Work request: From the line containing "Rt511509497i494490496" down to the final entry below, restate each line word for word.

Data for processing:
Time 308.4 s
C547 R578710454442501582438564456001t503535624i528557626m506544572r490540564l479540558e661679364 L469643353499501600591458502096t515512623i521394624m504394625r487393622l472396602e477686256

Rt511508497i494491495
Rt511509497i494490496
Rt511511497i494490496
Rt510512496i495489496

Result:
Rt511509497i494490496
Rt511511497i494490496
Rt510512496i495489496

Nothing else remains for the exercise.